Running official PCI DSS Scans and PCI DSS Group Scans
With Invicti Enterprise, you can efficiently run individual PCI DSS scans or group scans, streamlining the compliance process and enabling you to generate approved compliance reports tailored to your business needs.
NOTE: Invicti Enterprise provides two approaches for generating PCI DSS compliance reports to assist organizations in assessing their compliance with the Payment Card Industry Data Security Standard. Refer to Overview of Official and Informal PCI DSS Compliance Reports for more information. |
This document explains how to configure and execute official PCI DSS scans and group scans within Invicti Enterprise.
IMPORTANT: PCI DSS scans are available exclusively to Invicti Enterprise On-Demand users and for websites configured with the Agent Mode set to Cloud.
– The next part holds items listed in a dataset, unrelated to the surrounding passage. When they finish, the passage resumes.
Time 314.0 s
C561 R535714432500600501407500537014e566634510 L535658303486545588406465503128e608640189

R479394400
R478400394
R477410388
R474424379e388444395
For details on the differences between the Cloud and Internal Agent Modes, refer to the related documentation. To create an official PCI DSS Compliance report, you must have the ‘Account can create PCI Scan’ option enabled. Contact your CSM if you have PCI DSS requirements, and need a report from a PCI ASV. |
Prerequisites
Refer to our whitelisting guidelines for Invicti Enterprise On-Demand to see what IP addresses to whitelist to achieve full PCI coverage.
- Whitelisting guidelines for Invicti Enterprise On-Demand EU region
- Whitelisting guidelines for Invicti Enterprise On-Demand CA region
- Whitelisting guidelines for Invicti Enterprise On-Demand US-2 region
- Whitelisting guidelines for Invicti Enterprise On-Demand US region
How to run an official PCI DSS scan
- In Invicti Enterprise, select Scans > New Scan from the left-side menu.
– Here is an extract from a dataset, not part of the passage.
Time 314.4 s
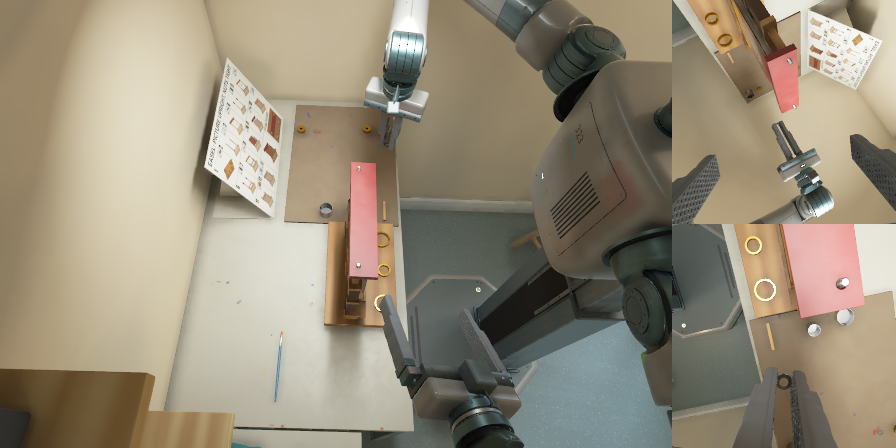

- Fill in the Target URL and the Scan Profile.
- Select the PCI Scan tab while configuring the scan options.
NOTE: This PCI scan is related to but not identical to your Invicti Enterprise Scan. Scan options configured in Invicti Enterprise do not affect the PCI scan, and the two scans work independently of each other. |
- Select the Create PCI Scan checkbox.
- Configure the remaining settings as required.
- Click Launch to start the scan.
NOTES:
|
How to run an official PCI DSS group scan
- In Invicti Enterprise, select Scans > New Group Scan from the left-side menu.
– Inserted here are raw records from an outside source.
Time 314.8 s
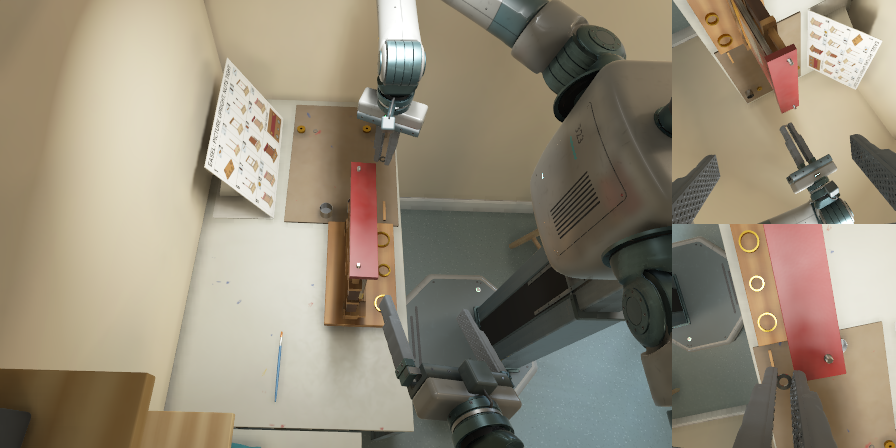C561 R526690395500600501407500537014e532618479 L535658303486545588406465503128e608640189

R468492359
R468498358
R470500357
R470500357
- Fill in the Target URL and the Scan Profile.
- Select the PCI Scan tab while configuring the scan options.
NOTE: This PCI scan is related, but not identical, to your Invicti Enterprise Scan. Scan options configured in Invicti Enterprise do not affect the PCI scan, and the two scans work independently of each other. |
- Select the Create PCI Scan checkbox.
- Configure the remaining settings as required.
- Click Launch to start the scan.
NOTES:
|
Configuring quarterly assessments
If you would like to set up quarterly assessment scans, our Technical Support team will be delighted to help. Open a support ticket, and we will set this up for you.
Running authenticated scans
PCI scanning does not require authenticated scans. However, authenticated scans can be performed using the Invicti Enterprise Vulnerability Scanning service. If you wish to conduct authenticated scans through Clone Systems, Invicti Enterprise Technical Support can help you with the appropriate setup.
Exporting official PCI DSS Reports
Invicti Enterprise allows you to export three types of PCI DSS reports:
- Attestation Report: This report provides the compliance results, summarizing whether the requirements have been met.
- Detailed Report: This report includes comprehensive information about the scanned IP addresses. It is intended for internal use only and should not be shared with third parties.
- Executive Report: This report outlines whether your environment complies with the ASV scanning guidelines established by the PCI Security Council.
For instructions on how to export these reports, refer to our Exporting the official PCI DSS Compliance Report document.